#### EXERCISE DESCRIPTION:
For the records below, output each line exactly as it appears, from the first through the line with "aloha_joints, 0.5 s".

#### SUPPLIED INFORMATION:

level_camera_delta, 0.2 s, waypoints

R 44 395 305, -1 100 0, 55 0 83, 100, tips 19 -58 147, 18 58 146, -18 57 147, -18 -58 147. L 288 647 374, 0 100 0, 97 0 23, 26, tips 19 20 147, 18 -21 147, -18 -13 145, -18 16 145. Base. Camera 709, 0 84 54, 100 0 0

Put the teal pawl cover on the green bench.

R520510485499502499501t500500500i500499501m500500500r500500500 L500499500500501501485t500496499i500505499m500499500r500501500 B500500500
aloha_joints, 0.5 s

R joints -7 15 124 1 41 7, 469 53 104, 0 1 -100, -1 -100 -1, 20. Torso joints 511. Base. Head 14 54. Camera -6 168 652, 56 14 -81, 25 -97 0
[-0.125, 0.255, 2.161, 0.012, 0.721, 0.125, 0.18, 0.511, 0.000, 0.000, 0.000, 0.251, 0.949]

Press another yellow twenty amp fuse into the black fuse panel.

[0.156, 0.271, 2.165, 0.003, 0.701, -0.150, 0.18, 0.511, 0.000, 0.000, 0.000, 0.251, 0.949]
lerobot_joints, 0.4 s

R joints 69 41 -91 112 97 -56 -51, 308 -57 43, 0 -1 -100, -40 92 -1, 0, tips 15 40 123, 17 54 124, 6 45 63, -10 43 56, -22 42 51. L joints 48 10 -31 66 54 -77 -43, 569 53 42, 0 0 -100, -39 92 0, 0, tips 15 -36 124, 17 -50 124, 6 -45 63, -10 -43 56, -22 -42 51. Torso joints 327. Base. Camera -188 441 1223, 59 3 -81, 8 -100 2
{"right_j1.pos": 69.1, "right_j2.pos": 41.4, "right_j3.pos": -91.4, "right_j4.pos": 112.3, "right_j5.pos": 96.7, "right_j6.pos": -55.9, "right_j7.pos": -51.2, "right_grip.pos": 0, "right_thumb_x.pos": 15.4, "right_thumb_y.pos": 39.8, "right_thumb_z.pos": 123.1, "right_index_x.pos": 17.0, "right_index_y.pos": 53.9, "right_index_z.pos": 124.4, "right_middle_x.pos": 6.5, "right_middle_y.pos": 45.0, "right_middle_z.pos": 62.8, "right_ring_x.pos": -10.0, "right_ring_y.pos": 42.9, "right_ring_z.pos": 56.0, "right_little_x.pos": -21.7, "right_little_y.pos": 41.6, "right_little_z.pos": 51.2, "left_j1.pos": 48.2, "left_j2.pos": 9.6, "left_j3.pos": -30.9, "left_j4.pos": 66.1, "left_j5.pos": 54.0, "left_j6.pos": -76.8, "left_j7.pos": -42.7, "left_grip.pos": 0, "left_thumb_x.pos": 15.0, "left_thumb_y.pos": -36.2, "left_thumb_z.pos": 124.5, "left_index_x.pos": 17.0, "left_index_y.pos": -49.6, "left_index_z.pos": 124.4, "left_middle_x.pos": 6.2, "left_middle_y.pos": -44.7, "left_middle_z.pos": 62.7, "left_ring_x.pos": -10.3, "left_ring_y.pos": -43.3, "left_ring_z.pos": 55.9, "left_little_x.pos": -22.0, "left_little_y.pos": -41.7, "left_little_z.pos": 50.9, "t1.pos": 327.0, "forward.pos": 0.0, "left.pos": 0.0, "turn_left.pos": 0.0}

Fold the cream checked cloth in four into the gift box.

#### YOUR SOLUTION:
level_camera_delta, 0.2 s, waypoints

R 44 395 305, -1 100 0, 55 0 83, 100, tips 19 -58 147, 18 58 146, -18 57 147, -18 -58 147. L 288 647 374, 0 100 0, 97 0 23, 26, tips 19 20 147, 18 -21 147, -18 -13 145, -18 16 145. Base. Camera 709, 0 84 54, 100 0 0

Put the teal pawl cover on the green bench.

R520510485499502499501t500500500i500499501m500500500r500500500 L500499500500501501485t500496499i500505499m500499500r500501500 B500500500
aloha_joints, 0.5 s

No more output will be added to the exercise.